The individual and societal cost of alcohol use disorders (TUAL), present in 10% of the population in France, is considerable. Despite psychotherapeutic and drug addiction treatment, the relapse rate remains very high, partly because of their very frequent cognitive disorders. In fact, more than 75% of TUAL patients present to varying degrees neuropsychological alterations that are only rarely detected and never treated. However, these cognitive disorders limit the benefit of psychotherapeutic care, reduce compliance with pharmacological treatments and hinder the patient's ability to change his behavior with respect to alcohol. An innovative way to promote the maintenance of the therapeutic contract, and therefore to reduce alcohol consumption in these patients, would be to improve their cognitive functioning.
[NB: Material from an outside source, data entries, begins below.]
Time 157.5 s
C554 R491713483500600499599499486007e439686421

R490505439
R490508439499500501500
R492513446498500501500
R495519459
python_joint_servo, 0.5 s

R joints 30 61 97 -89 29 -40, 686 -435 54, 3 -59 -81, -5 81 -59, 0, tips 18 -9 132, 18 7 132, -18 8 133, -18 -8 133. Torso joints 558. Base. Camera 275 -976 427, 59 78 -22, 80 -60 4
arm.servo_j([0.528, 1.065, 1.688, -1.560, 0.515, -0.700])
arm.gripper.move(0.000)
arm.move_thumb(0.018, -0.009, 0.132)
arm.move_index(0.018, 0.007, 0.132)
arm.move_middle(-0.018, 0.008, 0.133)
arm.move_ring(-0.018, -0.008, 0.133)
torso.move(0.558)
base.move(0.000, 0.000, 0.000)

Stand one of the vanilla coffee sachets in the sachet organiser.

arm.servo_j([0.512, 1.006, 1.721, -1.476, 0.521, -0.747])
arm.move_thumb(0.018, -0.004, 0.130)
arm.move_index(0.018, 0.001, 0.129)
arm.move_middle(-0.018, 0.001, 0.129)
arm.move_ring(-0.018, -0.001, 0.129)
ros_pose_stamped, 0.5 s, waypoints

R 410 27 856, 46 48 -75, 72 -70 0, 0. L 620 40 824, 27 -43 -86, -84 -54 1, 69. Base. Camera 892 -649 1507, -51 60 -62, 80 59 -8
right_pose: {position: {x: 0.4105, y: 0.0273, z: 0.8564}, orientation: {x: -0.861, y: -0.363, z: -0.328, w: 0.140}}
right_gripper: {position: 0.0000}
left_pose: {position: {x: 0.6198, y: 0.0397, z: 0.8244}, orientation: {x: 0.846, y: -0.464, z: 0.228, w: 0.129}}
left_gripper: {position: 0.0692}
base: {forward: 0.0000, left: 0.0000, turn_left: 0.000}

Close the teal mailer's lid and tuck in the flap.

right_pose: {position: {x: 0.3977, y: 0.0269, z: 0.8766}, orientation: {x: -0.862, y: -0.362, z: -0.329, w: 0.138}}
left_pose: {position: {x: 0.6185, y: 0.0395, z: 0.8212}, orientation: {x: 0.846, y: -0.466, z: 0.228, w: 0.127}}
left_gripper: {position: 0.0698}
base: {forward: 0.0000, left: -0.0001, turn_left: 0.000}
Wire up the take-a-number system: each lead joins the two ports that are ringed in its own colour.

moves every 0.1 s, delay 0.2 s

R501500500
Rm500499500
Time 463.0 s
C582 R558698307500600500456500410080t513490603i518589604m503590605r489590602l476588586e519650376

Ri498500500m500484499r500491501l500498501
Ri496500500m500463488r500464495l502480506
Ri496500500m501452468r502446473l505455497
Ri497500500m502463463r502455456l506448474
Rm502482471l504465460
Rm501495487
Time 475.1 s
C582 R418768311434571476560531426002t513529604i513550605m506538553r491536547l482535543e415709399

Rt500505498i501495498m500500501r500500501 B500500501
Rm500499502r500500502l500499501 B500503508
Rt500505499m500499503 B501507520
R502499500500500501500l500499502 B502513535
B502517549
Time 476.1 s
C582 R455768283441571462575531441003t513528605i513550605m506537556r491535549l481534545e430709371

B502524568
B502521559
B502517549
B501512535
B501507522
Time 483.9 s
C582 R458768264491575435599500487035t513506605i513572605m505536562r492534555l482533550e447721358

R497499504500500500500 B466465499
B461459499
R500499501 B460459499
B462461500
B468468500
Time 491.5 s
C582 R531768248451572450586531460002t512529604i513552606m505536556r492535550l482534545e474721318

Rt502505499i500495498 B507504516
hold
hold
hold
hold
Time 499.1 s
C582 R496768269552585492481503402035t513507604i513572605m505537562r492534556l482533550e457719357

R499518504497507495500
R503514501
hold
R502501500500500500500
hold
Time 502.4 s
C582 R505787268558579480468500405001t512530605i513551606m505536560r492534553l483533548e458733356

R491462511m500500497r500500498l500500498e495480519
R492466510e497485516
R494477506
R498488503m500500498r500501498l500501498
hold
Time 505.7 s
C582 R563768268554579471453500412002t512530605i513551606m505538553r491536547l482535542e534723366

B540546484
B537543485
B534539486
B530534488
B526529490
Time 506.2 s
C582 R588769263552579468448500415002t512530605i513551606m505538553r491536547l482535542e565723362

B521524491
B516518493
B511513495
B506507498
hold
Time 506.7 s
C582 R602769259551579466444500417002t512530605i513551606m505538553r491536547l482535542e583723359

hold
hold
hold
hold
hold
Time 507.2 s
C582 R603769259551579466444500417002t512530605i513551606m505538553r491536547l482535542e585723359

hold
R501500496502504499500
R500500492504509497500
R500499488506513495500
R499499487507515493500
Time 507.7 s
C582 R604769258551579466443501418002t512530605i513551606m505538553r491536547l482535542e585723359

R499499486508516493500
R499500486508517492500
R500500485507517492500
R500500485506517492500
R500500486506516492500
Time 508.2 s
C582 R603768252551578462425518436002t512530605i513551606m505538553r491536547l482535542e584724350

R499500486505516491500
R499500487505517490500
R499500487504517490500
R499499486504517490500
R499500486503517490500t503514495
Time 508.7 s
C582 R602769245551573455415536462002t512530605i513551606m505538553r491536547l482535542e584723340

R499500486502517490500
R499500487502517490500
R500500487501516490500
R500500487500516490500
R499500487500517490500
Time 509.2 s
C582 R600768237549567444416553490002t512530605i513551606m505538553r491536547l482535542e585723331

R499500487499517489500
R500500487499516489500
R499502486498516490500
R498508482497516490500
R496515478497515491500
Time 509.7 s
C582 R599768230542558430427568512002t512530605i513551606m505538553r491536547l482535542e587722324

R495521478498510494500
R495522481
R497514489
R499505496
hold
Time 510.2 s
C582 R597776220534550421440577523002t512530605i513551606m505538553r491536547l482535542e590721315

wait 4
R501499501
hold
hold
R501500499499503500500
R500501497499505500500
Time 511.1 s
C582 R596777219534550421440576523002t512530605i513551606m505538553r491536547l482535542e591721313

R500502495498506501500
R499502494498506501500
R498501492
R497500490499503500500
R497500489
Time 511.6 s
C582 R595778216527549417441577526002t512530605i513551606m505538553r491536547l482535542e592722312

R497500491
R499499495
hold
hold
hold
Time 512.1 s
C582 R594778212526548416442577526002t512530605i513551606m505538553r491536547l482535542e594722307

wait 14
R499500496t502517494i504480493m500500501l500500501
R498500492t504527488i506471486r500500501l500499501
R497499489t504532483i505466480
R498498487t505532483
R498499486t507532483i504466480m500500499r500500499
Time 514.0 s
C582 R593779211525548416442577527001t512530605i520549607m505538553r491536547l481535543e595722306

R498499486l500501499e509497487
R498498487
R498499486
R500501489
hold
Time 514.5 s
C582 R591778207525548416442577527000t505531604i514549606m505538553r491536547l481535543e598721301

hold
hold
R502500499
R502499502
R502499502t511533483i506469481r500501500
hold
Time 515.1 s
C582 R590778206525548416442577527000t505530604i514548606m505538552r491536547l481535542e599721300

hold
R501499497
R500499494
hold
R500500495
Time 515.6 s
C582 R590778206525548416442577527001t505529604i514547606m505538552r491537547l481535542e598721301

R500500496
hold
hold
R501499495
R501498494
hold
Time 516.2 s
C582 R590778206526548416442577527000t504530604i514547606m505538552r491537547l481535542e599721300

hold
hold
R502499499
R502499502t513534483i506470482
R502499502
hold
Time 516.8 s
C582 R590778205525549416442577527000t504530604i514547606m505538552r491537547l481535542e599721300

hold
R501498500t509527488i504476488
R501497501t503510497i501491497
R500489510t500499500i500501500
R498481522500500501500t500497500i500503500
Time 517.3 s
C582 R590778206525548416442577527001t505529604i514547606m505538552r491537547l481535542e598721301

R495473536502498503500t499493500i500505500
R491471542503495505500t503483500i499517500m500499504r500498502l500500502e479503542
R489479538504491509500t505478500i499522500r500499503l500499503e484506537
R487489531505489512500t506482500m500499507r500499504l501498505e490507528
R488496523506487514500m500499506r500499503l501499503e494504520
The objective of this study is to measure the efficacy of a non-drug treatment, based on a specific and personalized cognitive remediation program, compared to a standard treatment in Day Hospitalization, in order to reduce the rate of relapse very high in TUAL. It is a randomized, single-blind study with two parallel groups of patients with post-weaning neuropsychological disorders: REMED (cognitive remediation) and CONTROL (usual care).